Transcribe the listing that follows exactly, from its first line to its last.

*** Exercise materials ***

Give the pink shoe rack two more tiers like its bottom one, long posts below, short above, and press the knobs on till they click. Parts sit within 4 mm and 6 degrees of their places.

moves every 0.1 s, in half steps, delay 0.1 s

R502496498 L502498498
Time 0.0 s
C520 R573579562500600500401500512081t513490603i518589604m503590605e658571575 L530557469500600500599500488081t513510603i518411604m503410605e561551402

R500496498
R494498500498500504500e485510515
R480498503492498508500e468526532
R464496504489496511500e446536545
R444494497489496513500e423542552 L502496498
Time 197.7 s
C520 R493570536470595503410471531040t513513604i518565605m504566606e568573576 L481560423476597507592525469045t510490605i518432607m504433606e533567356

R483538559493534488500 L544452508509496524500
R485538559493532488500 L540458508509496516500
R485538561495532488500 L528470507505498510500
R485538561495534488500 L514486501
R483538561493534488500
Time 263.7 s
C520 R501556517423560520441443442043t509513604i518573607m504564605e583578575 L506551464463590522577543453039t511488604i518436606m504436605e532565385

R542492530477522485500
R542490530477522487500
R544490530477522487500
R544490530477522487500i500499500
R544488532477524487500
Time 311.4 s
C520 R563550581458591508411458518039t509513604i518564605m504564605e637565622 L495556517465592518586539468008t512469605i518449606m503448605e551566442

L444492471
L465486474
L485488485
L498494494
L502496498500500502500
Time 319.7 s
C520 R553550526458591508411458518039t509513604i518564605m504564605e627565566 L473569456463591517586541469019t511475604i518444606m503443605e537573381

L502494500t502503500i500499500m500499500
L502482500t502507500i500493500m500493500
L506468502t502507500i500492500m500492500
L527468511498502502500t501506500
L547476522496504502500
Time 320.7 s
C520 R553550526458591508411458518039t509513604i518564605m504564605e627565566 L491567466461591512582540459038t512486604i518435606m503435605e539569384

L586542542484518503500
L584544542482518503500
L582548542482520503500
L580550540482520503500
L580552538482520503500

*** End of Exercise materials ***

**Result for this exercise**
Give the pink shoe rack two more tiers like its bottom one, long posts below, short above, and press the knobs on till they click. Parts sit within 4 mm and 6 degrees of their places.

moves every 0.1 s, in half steps, delay 0.1 s

R502496498 L502498498
Time 0.0 s
C520 R573579562500600500401500512081t513490603i518589604m503590605e658571575 L530557469500600500599500488081t513510603i518411604m503410605e561551402

R500496498
R494498500498500504500e485510515
R480498503492498508500e468526532
R464496504489496511500e446536545
R444494497489496513500e423542552 L502496498
Time 197.7 s
C520 R493570536470595503410471531040t513513604i518565605m504566606e568573576 L481560423476597507592525469045t510490605i518432607m504433606e533567356

R483538559493534488500 L544452508509496524500
R485538559493532488500 L540458508509496516500
R485538561495532488500 L528470507505498510500
R485538561495534488500 L514486501
R483538561493534488500
Time 263.7 s
C520 R501556517423560520441443442043t509513604i518573607m504564605e583578575 L506551464463590522577543453039t511488604i518436606m504436605e532565385

R542492530477522485500
R542490530477522487500
R544490530477522487500
R544490530477522487500i500499500
R544488532477524487500
Time 311.4 s
C520 R563550581458591508411458518039t509513604i518564605m504564605e637565622 L495556517465592518586539468008t512469605i518449606m503448605e551566442

L444492471
L465486474
L485488485
L498494494
L502496498500500502500
Time 319.7 s
C520 R553550526458591508411458518039t509513604i518564605m504564605e627565566 L473569456463591517586541469019t511475604i518444606m503443605e537573381

L502494500t502503500i500499500m500499500
L502482500t502507500i500493500m500493500
L506468502t502507500i500492500m500492500
L527468511498502502500t501506500
L547476522496504502500
Time 320.7 s
C520 R553550526458591508411458518039t509513604i518564605m504564605e627565566 L491567466461591512582540459038t512486604i518435606m503435605e539569384

L586542542484518503500
L584544542482518503500
L582548542482520503500
L580550540482520503500
L580552538482520503500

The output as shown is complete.